2. Matching object and group () and groups () Methods

There are two main methods for matching objects: group () and group (). The object returned by calling match () or search () is a matching object. group () either returns the entire matching object or the special sub-group as required.

Groups () returns only one tuples that contain a unique or all sub-groups. If no sub-group is required, when group () still returns the entire match, groups () returns an empty tuples.

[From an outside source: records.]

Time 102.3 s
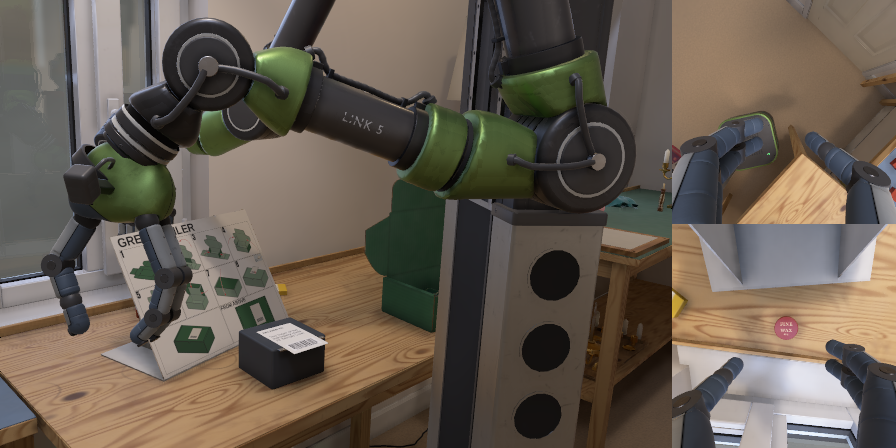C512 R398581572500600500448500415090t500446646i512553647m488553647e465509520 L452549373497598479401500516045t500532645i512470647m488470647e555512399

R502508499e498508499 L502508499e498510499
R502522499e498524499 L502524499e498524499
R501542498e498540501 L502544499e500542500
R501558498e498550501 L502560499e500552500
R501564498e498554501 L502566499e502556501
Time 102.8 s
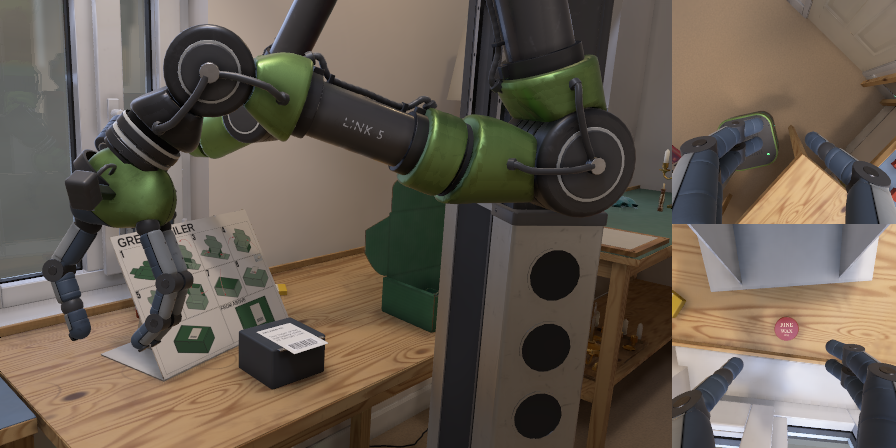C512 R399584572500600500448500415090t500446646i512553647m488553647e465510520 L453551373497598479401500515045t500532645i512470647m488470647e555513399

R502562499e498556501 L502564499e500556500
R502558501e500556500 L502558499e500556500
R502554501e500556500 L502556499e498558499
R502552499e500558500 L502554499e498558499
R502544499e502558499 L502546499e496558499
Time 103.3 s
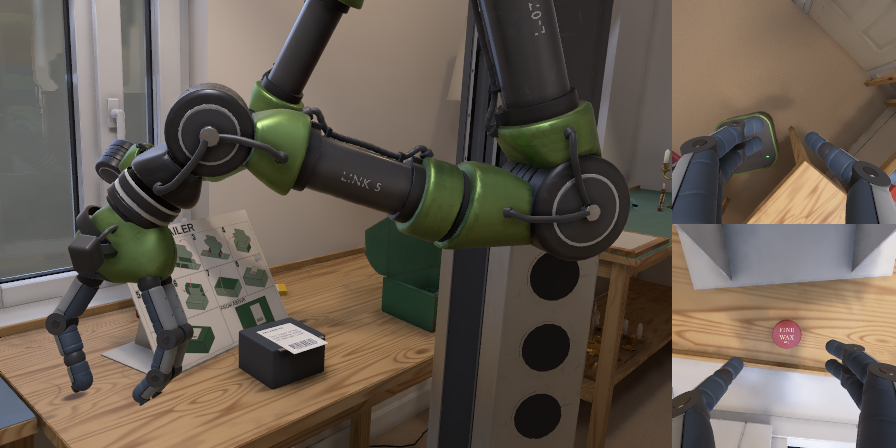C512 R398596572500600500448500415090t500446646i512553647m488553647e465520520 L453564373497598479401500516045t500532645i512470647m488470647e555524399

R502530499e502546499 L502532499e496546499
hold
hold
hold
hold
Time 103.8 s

3. Use the match () method to match strings

The match () function tries to match the pattern from the starting part of the string. If the match succeeds, a matching object is returned. If the match fails, None is returned. The group () method of the matching object can be used to display the successful match.

1 html = '14 # ('title', '123 ')
>>> re.match('foo', 'food on the table').group() 'foo' 
4. Use search () to search for a string)

The search () method is exactly the same as match,The difference is that search () uses its string parameters.To search for the first matching condition for the given regular expression mode at any location.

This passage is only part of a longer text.